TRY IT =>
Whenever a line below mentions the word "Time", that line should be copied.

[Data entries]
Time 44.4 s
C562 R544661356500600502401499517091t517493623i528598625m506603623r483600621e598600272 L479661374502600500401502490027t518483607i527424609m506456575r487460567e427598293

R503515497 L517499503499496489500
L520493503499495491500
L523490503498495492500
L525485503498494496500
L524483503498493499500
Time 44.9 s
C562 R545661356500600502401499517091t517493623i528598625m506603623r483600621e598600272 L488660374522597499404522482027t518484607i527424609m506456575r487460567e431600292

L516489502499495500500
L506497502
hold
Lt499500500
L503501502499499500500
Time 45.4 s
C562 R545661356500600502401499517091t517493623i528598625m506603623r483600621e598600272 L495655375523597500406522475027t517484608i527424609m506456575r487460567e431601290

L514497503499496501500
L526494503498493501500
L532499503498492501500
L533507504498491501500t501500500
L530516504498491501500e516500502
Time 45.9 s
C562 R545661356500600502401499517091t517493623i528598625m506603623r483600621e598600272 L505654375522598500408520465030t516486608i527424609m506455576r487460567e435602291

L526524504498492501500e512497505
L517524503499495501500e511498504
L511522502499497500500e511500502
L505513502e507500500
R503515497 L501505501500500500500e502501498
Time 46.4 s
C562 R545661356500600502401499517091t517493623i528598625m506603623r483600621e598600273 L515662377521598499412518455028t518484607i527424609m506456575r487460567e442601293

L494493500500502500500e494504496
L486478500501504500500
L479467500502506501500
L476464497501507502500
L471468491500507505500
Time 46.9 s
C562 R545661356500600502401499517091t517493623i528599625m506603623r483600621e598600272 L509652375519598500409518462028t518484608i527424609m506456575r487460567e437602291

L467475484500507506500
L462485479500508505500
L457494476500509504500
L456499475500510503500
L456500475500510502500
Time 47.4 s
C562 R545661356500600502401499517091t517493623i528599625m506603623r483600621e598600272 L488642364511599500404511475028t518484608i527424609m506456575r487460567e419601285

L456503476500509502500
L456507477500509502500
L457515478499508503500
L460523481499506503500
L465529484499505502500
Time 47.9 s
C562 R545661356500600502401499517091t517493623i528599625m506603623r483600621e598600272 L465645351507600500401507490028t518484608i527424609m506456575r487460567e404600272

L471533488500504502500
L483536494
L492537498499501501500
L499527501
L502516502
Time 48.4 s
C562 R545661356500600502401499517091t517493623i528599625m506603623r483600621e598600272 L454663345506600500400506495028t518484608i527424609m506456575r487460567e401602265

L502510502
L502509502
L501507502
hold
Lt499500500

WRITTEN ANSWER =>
Time 44.4 s
Time 44.9 s
Time 45.4 s
Time 45.9 s
Time 46.4 s
Time 46.9 s
Time 47.4 s
Time 47.9 s
Time 48.4 s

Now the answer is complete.